Giles’s condescension. Mr. Giles looked
round with a patronising air, as much as to say that
so long as they behaved properly, he would never desert
them.
‘How is the patient to-night, sir?’ asked
Giles.
‘So-so’; returned the
doctor. ’I am afraid you have got yourself
into a scrape there, Mr. Giles.’
‘I hope you don’t mean
to say, sir,’ said Mr. Giles, trembling, ’that
he’s going to die. If I thought it, I should
never be happy again. I wouldn’t cut a
boy off: no, not even Brittles here; not for
all the plate in the county, sir.’
‘That’s not the point,’
said the doctor, mysteriously. ’Mr. Giles,
are you a Protestant?’
‘Yes, sir, I hope so,’
faltered Mr. Giles, who had turned very pale.
‘And what are you, boy?’
said the doctor, turning sharply upon Brittles.
‘Lord bless me, sir!’
replied Brittles, starting violently; ’I’m
the same as Mr. Giles, sir.’
‘Then tell me this,’ said
the doctor, ’both of you, both of you!
Are you going to take upon yourselves to swear, that
that boy upstairs is the boy that was put through
the little window last night? Out with it!

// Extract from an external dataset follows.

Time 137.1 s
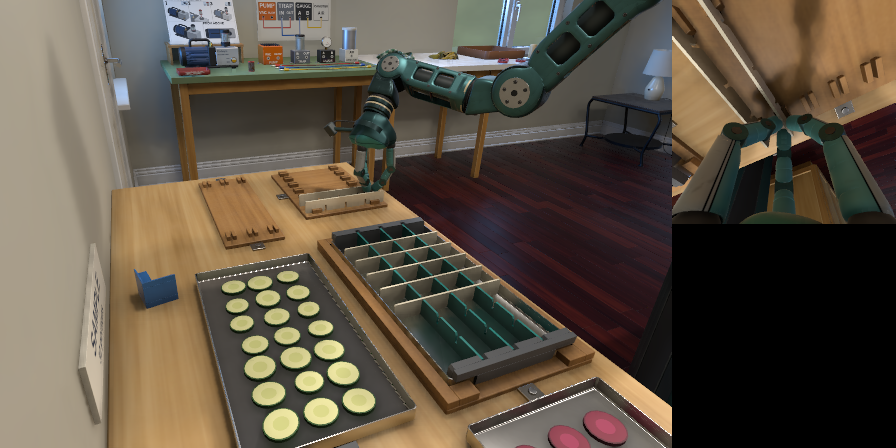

Come! We are prepared for you!’
The doctor, who was universally considered
one of the best-tempered creatures on earth, made
this demand in such a dreadful tone of anger, that
Giles and Brittles, who were considerably muddled
by ale and excitement, stared at each other in a state
of stupefaction.
‘Pay attention to the reply,
constable, will you?’ said the doctor, shaking
his forefinger with great solemnity of manner, and
tapping the bridge of his nose with it, to bespeak
the exercise of that worthy’s utmost acuteness.

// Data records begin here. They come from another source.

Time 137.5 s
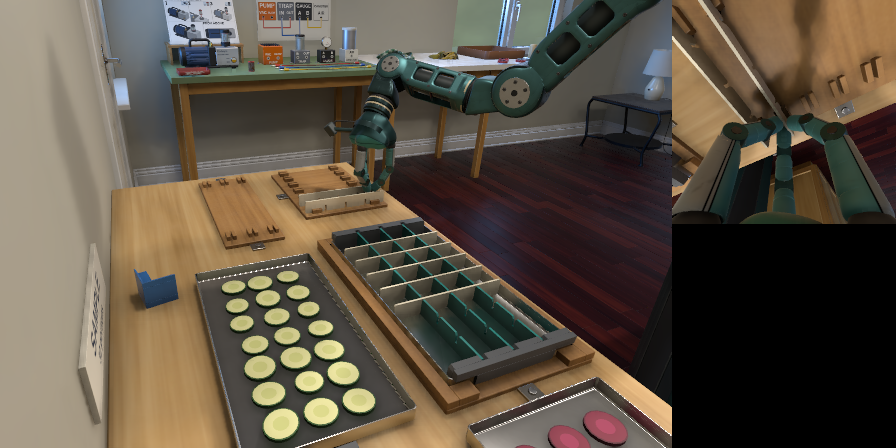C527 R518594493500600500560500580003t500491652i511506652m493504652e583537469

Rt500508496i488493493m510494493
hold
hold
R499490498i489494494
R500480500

’Something may come of this before long.’
The constable looked as wise as he
could, and took up his staff of office: which
had been reclining indolently in the chimney-corner.
‘It’s a simple question
of identity, you will observe,’ said the doctor.
‘That’s what it is, sir,’
replied the constable, coughing with great violence;
for he had finished his ale in a hurry, and some of
it had gone the wrong way.
‘Here’s the house broken
into,’ said the doctor, ’and a couple of
men catch one moment’s glimpse of a boy, in the
midst of gunpowder smoke, and in all the distraction
of alarm and darkness. Here’s a boy comes
to that very same house, next morning, and because
he happens to have his arm tied up, these men lay
violent hands upon him—by doing which, they
place his life in great danger—and swear
he is the thief. Now, the question is, whether
these men are justified by the fact; if not, in what
situation do they place themselves?’
The constable nodded profoundly.
He said, if that wasn’t law, he would be glad
to know what was.
‘I ask you again,’ thundered
the doctor, ’are you, on your solemn oaths,
able to identify that boy?’
Brittles looked doubtfully at Mr.
Giles; Mr. Giles looked doubtfully at Brittles; the
constable put his hand behind his ear, to catch the
reply; the two women and the tinker leaned forward
to listen; the doctor glanced keenly round; when a
ring was heard at the gate, and at the same moment,
the sound of wheels.
‘It’s the runners!’
cried Brittles, to all appearance much relieved.
‘The what?’ exclaimed
the doctor, aghast in his turn.
‘The Bow Street officers, sir,’
replied Brittles, taking up a candle; ’me and
Mr. Giles sent for ’em this morning.’
‘What?’ cried the doctor.
‘Yes,’ replied Brittles;
’I sent a message up by the coachman, and I
only wonder they weren’t here before, sir.’
’You did, did you? Then
confound your—slow coaches down here; that’s
all,’ said the doctor, walking away.